At the Museum of Photography in Berlin, where the Helmut Newton Foundation is located, an exhibition covers the collaboration with the advertising brands of this famous photographer for his look at the female nude. There are 200 photos taken by Helmut Newton (1920-2004) for brands such as Swarovski, Saint Laurent, Wolford, Blumarine, Lavazza or Chanel, destined for magazines and advertisements. In Potsdam, half an hour by train from Berlin, the Barberini museum displays the exhibition Surrealism and magic: enchanted modernism, with 90 works by some twenty artists, such as Giorgio de Chirico, Max Ernst, Leonora Carrington or Remedios Varo, on the relationship of this current with myth and magic.

In Vienna, the New Year's concert has, as usual, three performances with the same program: on December 30 and 31 and on January 1. This traditional concert by the Vienna Philharmonic at the Musikverein is taking place this year under the baton of Franz Welser-Möst, who conducted it in 2011 and 2013. As always, tickets are already sold, as they are allocated by lottery due to the great demand. But the appointment can be followed on television; It is broadcast in 90 countries and attracts millions of viewers. On the program are waltzes and polkas by the Strausses and by Ziehrer, Von Suppè and Hellmesberger Jr.

Also in Vienna, the Albertina museum is offering an exhibition on the symbols of Jean-Michel Basquiat (1960-1988), a member of the vibrant New York art scene of the eighties.

This Christmas there may not be any exhibitions in Paris with huge media coverage, but there are plenty of little pearls that can arouse interest in a sensitive visitor. The Louis Vuitton Foundation, in the spectacular Frank Gehry building in the Bois de Bologna, houses Monet-Mitchell, an unprecedented aesthetic dialogue between the French Impressionist and the American abstract expressionist artist.

Fans of painting have a sample of Edvard Munch at the d'Orsay that covers the 60-year career of the Norwegian painter. Another tempting destination is the Jacquemart-André, which presents Füssli, between dreams and the fantastic, dedicated to the British of Swiss origin Johann Heinrich Füssli, with 60 works that illustrate his Shakespearean-inspired themes: dreams, nightmares, mythologies and biblical scenes.

A very current exhibition that helps to understand France is Parisiennes citoyennes, at the Carnavalet museum, a historical review of female emancipation from the French Revolution to 2000. For lovers of everything Japanese, Kimono, on Quai Branly-Jacques Chirac, about the evolution of the traditional Japanese garment and its influence on modern styling.
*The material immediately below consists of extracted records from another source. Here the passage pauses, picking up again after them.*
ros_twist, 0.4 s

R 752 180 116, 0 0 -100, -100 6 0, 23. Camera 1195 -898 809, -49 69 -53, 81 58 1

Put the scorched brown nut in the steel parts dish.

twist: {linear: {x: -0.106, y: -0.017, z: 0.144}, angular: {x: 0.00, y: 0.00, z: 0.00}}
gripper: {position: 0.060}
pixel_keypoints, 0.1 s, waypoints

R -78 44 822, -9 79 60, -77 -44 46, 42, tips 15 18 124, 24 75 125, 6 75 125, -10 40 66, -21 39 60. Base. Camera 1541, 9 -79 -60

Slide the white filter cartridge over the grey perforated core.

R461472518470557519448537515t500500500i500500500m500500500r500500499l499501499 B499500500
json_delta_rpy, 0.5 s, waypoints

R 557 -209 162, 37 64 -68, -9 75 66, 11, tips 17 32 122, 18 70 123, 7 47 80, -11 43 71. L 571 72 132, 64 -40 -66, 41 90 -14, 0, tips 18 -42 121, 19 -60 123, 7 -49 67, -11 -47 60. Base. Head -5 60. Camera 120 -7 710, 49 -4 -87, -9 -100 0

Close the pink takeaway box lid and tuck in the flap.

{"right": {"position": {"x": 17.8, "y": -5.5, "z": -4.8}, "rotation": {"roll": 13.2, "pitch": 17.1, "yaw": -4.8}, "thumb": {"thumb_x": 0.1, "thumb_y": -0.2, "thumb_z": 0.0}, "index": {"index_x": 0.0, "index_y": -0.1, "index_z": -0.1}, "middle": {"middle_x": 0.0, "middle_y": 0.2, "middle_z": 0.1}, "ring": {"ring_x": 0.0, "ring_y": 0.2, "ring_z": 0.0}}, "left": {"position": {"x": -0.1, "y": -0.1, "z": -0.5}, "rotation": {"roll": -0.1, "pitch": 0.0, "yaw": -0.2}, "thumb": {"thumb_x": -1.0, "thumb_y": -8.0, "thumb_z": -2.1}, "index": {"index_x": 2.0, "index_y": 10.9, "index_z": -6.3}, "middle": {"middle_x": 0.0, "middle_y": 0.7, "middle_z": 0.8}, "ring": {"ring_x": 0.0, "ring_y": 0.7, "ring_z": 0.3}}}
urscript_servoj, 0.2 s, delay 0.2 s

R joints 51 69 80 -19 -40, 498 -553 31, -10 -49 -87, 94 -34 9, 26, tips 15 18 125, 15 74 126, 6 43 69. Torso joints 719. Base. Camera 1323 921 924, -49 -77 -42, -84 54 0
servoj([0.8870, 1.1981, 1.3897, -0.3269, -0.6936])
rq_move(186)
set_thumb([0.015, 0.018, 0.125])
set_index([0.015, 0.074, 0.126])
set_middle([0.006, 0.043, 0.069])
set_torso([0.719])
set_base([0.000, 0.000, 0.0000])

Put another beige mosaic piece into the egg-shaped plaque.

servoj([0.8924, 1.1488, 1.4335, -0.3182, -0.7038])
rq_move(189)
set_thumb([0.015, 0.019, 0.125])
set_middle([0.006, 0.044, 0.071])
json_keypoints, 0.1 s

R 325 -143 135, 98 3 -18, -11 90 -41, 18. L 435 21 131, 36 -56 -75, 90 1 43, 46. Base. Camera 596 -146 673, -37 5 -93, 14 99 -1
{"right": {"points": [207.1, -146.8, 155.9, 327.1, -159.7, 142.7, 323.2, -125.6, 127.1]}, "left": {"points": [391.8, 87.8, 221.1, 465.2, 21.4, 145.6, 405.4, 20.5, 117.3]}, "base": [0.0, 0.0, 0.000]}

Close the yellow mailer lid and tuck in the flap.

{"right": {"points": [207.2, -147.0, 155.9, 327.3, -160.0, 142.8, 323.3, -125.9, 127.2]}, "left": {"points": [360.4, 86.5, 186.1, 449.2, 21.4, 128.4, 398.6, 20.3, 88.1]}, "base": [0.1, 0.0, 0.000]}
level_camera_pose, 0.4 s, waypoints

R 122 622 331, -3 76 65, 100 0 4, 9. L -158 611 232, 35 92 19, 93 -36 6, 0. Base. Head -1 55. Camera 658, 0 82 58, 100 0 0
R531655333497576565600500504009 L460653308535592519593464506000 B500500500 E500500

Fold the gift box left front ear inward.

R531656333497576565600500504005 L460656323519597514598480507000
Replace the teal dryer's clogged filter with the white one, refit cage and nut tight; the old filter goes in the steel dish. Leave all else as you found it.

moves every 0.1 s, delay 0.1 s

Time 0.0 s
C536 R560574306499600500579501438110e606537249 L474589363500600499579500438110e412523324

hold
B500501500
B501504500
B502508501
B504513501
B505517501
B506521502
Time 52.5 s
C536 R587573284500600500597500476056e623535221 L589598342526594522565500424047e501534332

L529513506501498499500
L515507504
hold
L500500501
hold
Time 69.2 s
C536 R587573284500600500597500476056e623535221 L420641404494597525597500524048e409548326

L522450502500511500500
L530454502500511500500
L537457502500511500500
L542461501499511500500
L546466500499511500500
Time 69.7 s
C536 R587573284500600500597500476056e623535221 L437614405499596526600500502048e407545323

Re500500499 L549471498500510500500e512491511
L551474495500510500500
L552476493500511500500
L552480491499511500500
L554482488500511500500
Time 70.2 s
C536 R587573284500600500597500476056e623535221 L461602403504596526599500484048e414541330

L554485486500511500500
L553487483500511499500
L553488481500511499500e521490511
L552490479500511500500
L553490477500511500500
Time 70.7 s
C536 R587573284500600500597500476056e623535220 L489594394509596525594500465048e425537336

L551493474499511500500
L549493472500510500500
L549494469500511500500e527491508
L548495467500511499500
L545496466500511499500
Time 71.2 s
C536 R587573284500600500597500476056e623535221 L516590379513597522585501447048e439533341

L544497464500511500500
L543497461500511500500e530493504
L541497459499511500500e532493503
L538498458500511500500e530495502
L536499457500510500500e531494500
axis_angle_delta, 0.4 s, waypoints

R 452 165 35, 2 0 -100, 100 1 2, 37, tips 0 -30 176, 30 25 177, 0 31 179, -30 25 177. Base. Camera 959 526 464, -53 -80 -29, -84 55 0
In the musical field, La Seine Musicale puts on Starmania, a new version of the show that premiered in 1979 and is already a cult piece. Those who opt for the classic, and if they are lucky to get tickets, the Bastille opera stages La forza del destino and the Garnier Le nozze di Figaro.

Another Parisian cultural delight consists of getting lost in its fabulous bookstores, such as those on the rive gauche of the Seine, with flagships such as Gibert Joseph, on Boulevard Saint Michel. Christmas visitors can take the opportunity to buy a work by the last Nobel Prize winner for Literature, Annie Ernaux, or, if they are in Paris on January 6, take home the latest essay by sociologist Edgar Morin, who is still writing at 101 years of age. That day his booklet Entre guerre et guerre goes on sale, his vision of the conflict in Ukraine with the perspective that his experience as an anti-Nazi resistant gives him.